Perhaps over time defender location numbers even out to some degree, but certainly in looking at single matches defensive location can make a huge difference, and expected goals can miss badly.
B) It doesn't care who's shooting.
As everyone knows, some footballers are better at scoring than other footballers. In its current incarnation, expected goals does not care if Lionel Messi or Chris Brunt took the shot. It doesn't care if a striker or a center back made the attempt. And it is clearly true that the best shooters score more of their shots and that players in attacking positions score more of their shots. I hope to add in player and positional regressions to my next iteration of expected goals, but for now expected goals is missing out on some important data.
C) It may be missing on the very best teams.
This is something that Bertin notes—that the big misses for most xG models appear to be the elite clubs of Spain and Germany: Barcelona, Real Madrid and Bayern Munich. (My expected goals model has rarely had trouble with Dortmund.) There are a lot of possible causes here, but this finding may reflect some emergent properties of having a whole bunch of great players on the pitch at once which allows these teams to create better chances than expected goals can account for. It is a topic that requires significant study, and it has yet to be done publicly as far as I know.
5) I still like expected goals.
We should always be improving our methods and we should always be critiquing them. A minutely descriptive, intuitively articulated, highly accurate expected goals model remains no more than a goal itself. But the only way we're going to get there is by continuing to trudge this road and build and improve and discuss the models we have.
So I'm working on new improvements to the system. I want to adjust for the identity and formation position of the shooter. I want to account for the location from which the assist pass was played—it turns out that assist passes from good locations massively increase the rate at which shots are scored. (And I can explain why I think this makes all sorts of sense.) I want to work on including some non-shot chances—at the very least I want to include last-ditch tackles and particularly tackles or interceptions by the goalkeeper in the model. By adding in more specificity to expected goals, I think we can make progress toward that ideal xG system that really describes clearly the kind and quality of chances created.
The key question for me remains, as I said in my methodology article and as I said in section (1) above is—does this make football sense? I only include factors in my expected goals regressions that are in advance intuitively related to the creation of good attacking chances. Expected goals as an idea is all about intuitive football sense. We can continue improving our models and more importantly we can keep learning more about football if we maintain that focus.

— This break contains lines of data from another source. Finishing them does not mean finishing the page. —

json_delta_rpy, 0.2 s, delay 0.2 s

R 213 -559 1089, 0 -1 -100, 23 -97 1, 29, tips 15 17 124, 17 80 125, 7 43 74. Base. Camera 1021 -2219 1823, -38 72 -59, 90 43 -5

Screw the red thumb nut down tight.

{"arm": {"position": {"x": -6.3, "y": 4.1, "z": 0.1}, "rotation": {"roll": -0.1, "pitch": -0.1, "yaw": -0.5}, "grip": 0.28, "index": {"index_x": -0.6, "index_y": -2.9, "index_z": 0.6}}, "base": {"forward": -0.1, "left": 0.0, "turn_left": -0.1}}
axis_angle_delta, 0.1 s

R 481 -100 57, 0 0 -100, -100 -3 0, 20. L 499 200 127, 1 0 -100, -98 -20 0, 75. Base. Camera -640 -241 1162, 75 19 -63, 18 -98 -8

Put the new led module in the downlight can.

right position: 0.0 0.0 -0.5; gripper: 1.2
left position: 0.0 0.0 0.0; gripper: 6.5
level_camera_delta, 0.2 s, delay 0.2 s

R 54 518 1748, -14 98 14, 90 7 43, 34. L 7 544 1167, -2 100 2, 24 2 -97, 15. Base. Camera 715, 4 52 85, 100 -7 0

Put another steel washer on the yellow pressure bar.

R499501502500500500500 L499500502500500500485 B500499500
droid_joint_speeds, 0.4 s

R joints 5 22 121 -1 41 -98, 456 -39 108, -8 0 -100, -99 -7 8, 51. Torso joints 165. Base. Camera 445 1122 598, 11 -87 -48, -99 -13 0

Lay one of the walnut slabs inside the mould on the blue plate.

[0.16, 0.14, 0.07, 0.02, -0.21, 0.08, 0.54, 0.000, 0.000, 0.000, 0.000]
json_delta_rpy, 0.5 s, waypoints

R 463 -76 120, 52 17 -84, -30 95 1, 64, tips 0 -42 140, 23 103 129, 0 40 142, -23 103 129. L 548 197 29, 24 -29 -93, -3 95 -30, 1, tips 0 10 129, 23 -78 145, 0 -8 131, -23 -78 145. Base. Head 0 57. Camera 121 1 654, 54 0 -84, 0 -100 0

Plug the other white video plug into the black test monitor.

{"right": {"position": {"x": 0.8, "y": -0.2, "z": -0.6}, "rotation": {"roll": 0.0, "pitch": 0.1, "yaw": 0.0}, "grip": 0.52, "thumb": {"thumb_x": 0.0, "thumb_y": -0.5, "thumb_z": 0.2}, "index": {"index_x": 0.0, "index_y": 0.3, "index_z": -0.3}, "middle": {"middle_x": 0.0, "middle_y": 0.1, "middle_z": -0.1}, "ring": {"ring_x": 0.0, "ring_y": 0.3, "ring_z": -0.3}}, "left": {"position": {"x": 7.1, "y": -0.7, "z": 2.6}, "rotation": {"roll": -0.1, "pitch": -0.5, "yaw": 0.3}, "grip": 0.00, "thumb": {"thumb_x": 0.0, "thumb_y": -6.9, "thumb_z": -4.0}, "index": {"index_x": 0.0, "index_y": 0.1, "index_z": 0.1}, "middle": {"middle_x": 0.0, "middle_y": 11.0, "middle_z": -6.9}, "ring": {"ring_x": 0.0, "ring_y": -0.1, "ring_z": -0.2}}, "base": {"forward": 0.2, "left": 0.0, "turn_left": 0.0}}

The statistic is open to critique, but reasons I like it are pretty straightforward. First, it has been shown clearly and at length to be better than currently existing alternatives for a wide variety of uses. Second, its model design reflects the reality of football and the ways in which players on the field attempt to create or prevent good chances. Because of this, expected goals constitutes an important step along the path toward a truly robust model of scoring chances and of football itself.